Uma Violação de Dados na Desjardins Expõe as Informações Pessoais de 2,9 Milhões dos Seus Membros

Após uma violação de dados, as organizações afetadas geralmente emitem declarações oficiais que devem fornecer às pessoas mais informações sobre o que aconteceu. A redação tende a ficar um pouco confusa quando a empresa chega ao ponto em que explica o que foi feito para garantir que esses incidentes não ocorram no futuro. No aviso de violação de dados que o Desjardins Group emitiu ontem, no entanto, esse bit específico é especialmente vago. Antes de descobrirmos o porquê, vamos ver o que realmente aconteceu.

Desjardins Perde os Dados de 2,9 Milhões de Seus Clientes

Em 14 de junho, Desjardins foi contatado por policiais canadenses que viram dados pertencentes à federação de cooperativas de crédito sendo transferidos para fora de seus sistemas. Desjardins iniciou uma investigação imediata e descobriu que alguém realmente tinha fugido com cerca de 2,9 milhões de registros de clientes.

Os dados vazados pertencem a 2,7 milhões de clientes individuais (cerca de 7% da população do Canadá) e cerca de 173 mil empresas e, felizmente, os detalhes bancários realmente sensíveis não estão entre eles. Desjardins foi rápido em apontar que senhas, PINs, perguntas de segurança e detalhes de cartão de crédito e débito não foram afetados pela violação. Dito isto, algumas informações de identificação pessoal foram comprometidas.

Para usuários individuais, isso inclui nomes, datas de nascimento, números de previdência social, endereços de e-mail e físicos e dados sobre como eles usaram os produtos e serviços da Desjardins. Os dados vazados para empresas consistiam em nomes comerciais, números de telefone, endereços e informações pessoais das pessoas que tiveram acesso às contas corporativas.

Os indivíduos afetados podem se inscrever em um plano de monitoramento de crédito de 12 meses pago pela Desjardins e, para minimizar a chance de roubo de identidade, a instituição financeira atualizou seus procedimentos de verificação. Embora não tenha perdido nenhuma informação bancária, Desjardins prometeu que os clientes que puderem provar que sofreram perdas monetárias como resultado direto da violação receberão seu dinheiro de volta. A Autorité des Marchés Financiers, reguladora financeira de Quebec, disse que está "satisfeita" com a maneira como Desjardins está lidando com a "situação séria".

Por que, então, mencionamos que a notificação de violação de dados não é incrivelmente específica sobre as precauções que devem evitar incidentes semelhantes?

Um Único Funcionário Descontente era Responsável por Tudo

Descobrir o que aconteceu não foi um processo longo. Após uma rápida investigação, Desjardins percebeu que não havia sido alvo de um ataque cibernético. A violação foi causada por um funcionário infeliz que "traiu a confiança do empregador" e vazou os dados. Em outras palavras, as defesas de Desjardins foram derrubadas por dentro.

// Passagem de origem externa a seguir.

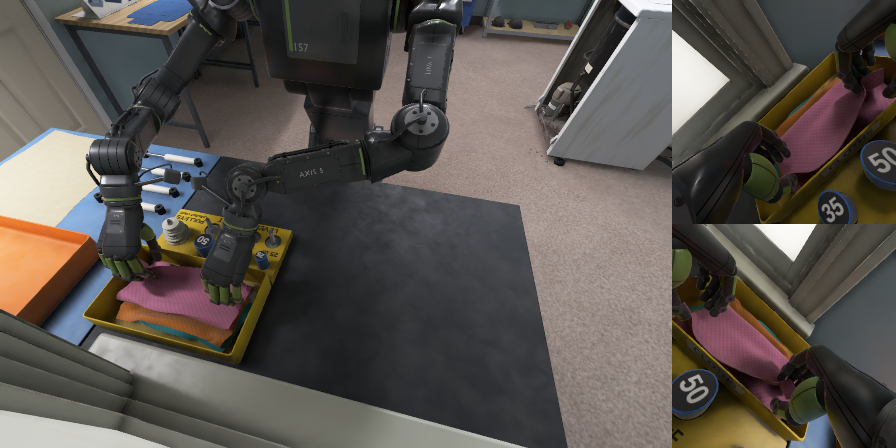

Essa é a raiz do problema. As pessoas que escreveram o aviso de violação de dados do Desjardins não apontaram o que a empresa fez para eliminar essa ameaça em particular, porque isso simplesmente não é possível.

Se o mundo moderno continuar trabalhando da maneira que está funcionando agora, funcionários como o responsável pela violação de dados da Desjardins precisam ter acesso às informações pessoais das pessoas. A maioria deles se mostrará honesta e diligente, mas inevitavelmente alguns deles serão desonestos e os detalhes das pessoas acabarão nas mãos erradas. O momento realmente triste, mas verdadeiro, é que, além de ficar vigilante, não há muito o que fazer.